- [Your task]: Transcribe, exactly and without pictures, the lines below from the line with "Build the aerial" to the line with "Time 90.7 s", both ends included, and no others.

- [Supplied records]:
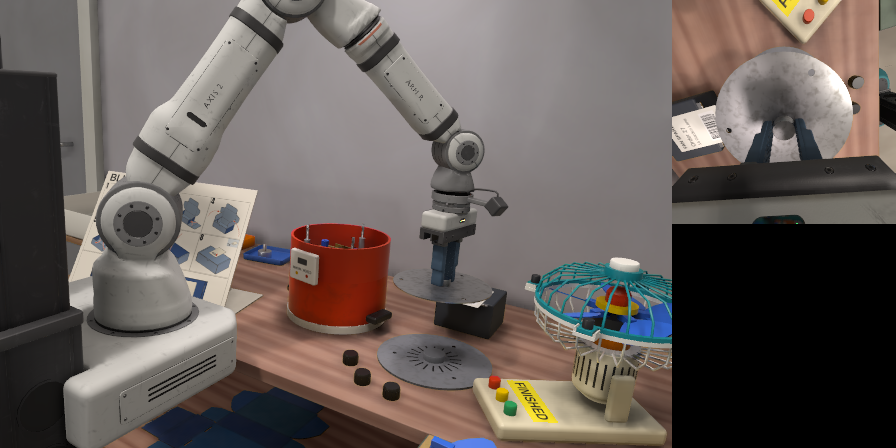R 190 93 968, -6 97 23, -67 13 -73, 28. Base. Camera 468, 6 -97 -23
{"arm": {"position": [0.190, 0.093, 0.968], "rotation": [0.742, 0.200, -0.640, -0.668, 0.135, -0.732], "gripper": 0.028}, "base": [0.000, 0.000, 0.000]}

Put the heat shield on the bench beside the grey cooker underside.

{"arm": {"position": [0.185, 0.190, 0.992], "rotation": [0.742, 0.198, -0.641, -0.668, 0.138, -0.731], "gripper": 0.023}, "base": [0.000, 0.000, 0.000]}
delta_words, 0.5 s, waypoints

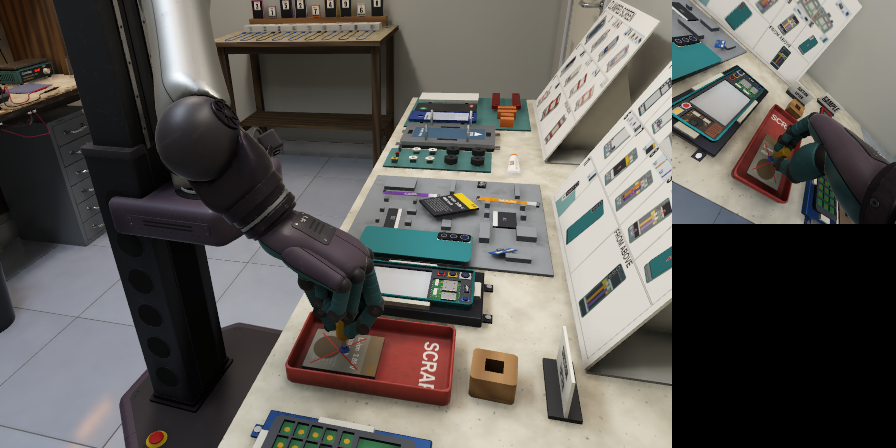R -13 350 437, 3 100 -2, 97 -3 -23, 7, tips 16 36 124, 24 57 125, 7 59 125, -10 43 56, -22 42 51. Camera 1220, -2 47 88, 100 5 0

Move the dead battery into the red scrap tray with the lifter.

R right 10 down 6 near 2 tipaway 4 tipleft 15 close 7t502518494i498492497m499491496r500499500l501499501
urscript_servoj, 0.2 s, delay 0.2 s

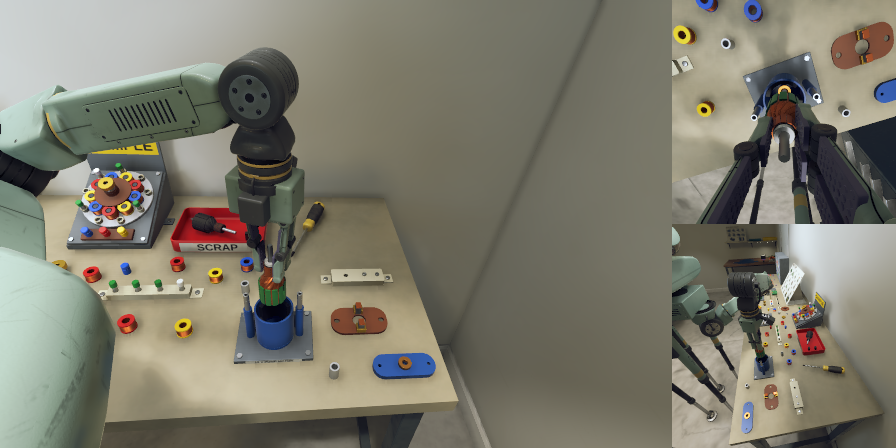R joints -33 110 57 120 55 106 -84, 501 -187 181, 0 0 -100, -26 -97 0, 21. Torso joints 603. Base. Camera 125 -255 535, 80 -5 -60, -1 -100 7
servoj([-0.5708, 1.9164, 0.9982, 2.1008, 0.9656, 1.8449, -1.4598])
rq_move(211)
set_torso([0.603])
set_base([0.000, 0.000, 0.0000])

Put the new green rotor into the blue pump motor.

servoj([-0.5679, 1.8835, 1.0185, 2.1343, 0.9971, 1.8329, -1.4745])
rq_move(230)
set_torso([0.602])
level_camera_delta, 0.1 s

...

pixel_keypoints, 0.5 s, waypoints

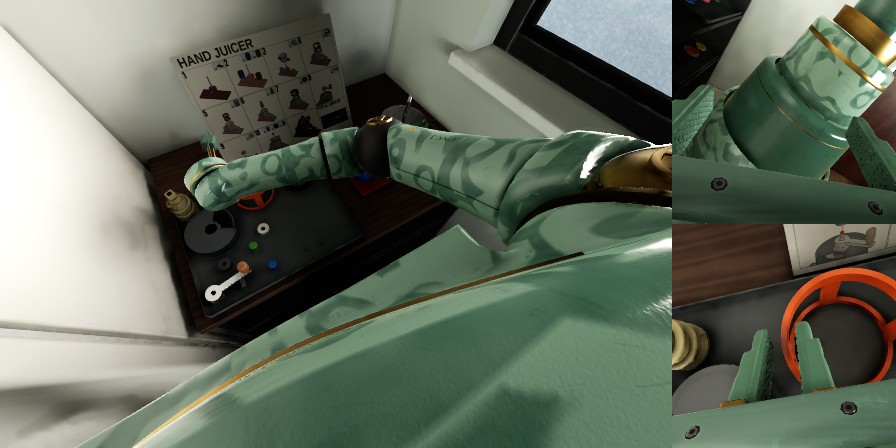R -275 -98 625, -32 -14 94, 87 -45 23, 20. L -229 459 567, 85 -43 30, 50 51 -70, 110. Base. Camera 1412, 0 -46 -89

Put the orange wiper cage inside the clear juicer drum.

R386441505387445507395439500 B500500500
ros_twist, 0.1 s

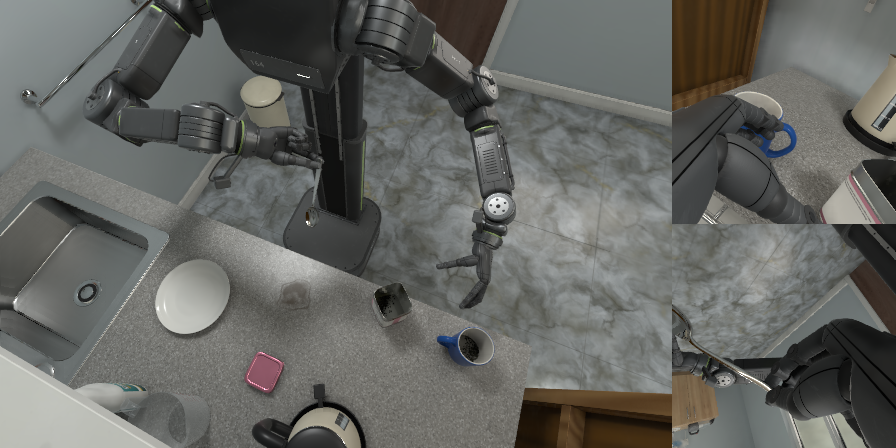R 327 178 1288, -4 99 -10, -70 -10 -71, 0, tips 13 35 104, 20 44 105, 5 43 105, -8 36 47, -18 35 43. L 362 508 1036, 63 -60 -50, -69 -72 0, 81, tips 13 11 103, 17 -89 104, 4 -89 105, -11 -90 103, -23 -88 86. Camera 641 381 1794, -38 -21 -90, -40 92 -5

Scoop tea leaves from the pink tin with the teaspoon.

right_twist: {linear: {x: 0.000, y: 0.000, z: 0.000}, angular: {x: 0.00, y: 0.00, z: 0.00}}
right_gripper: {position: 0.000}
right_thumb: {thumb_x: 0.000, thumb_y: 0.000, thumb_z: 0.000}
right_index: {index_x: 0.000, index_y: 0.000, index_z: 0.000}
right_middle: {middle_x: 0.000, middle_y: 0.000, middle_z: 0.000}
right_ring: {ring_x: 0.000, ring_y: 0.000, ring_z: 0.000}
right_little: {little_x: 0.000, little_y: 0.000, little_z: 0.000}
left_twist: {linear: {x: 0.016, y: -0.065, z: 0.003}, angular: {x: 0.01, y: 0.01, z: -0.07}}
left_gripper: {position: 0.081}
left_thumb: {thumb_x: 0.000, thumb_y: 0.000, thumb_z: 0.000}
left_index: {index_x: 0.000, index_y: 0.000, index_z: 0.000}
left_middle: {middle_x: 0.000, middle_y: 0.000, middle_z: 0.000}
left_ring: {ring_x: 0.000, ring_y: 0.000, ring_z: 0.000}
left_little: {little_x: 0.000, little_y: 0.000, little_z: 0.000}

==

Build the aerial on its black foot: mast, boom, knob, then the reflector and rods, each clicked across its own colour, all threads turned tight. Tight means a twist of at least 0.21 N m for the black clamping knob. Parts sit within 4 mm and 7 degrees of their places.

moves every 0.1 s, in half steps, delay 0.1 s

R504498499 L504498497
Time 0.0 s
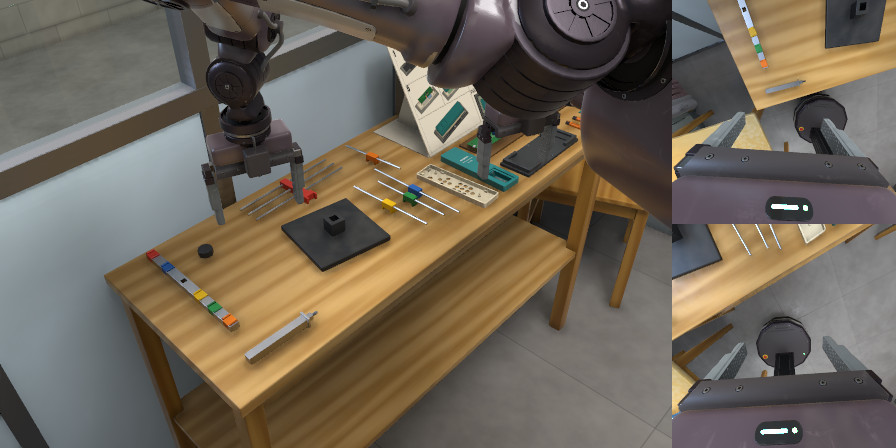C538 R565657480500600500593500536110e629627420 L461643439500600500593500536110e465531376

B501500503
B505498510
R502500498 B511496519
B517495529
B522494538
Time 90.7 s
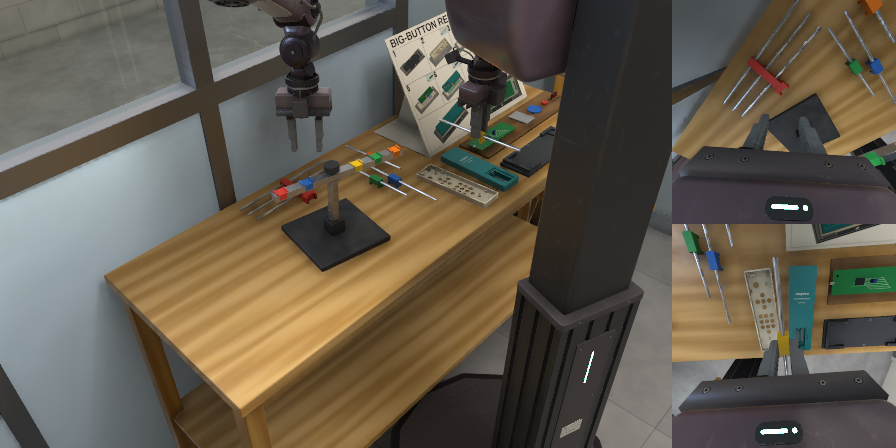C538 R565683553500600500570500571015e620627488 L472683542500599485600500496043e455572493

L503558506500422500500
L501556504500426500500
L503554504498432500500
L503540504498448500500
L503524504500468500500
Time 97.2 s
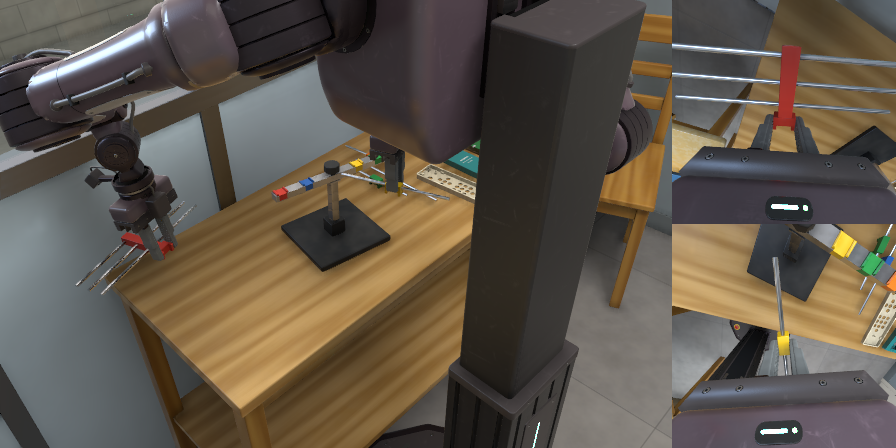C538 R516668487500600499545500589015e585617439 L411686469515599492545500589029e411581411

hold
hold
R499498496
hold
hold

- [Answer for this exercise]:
Build the aerial on its black foot: mast, boom, knob, then the reflector and rods, each clicked across its own colour, all threads turned tight. Tight means a twist of at least 0.21 N m for the black clamping knob. Parts sit within 4 mm and 7 degrees of their places.

moves every 0.1 s, in half steps, delay 0.1 s

R504498499 L504498497
Time 0.0 s
C538 R565657480500600500593500536110e629627420 L461643439500600500593500536110e465531376

B501500503
B505498510
R502500498 B511496519
B517495529
B522494538
Time 90.7 s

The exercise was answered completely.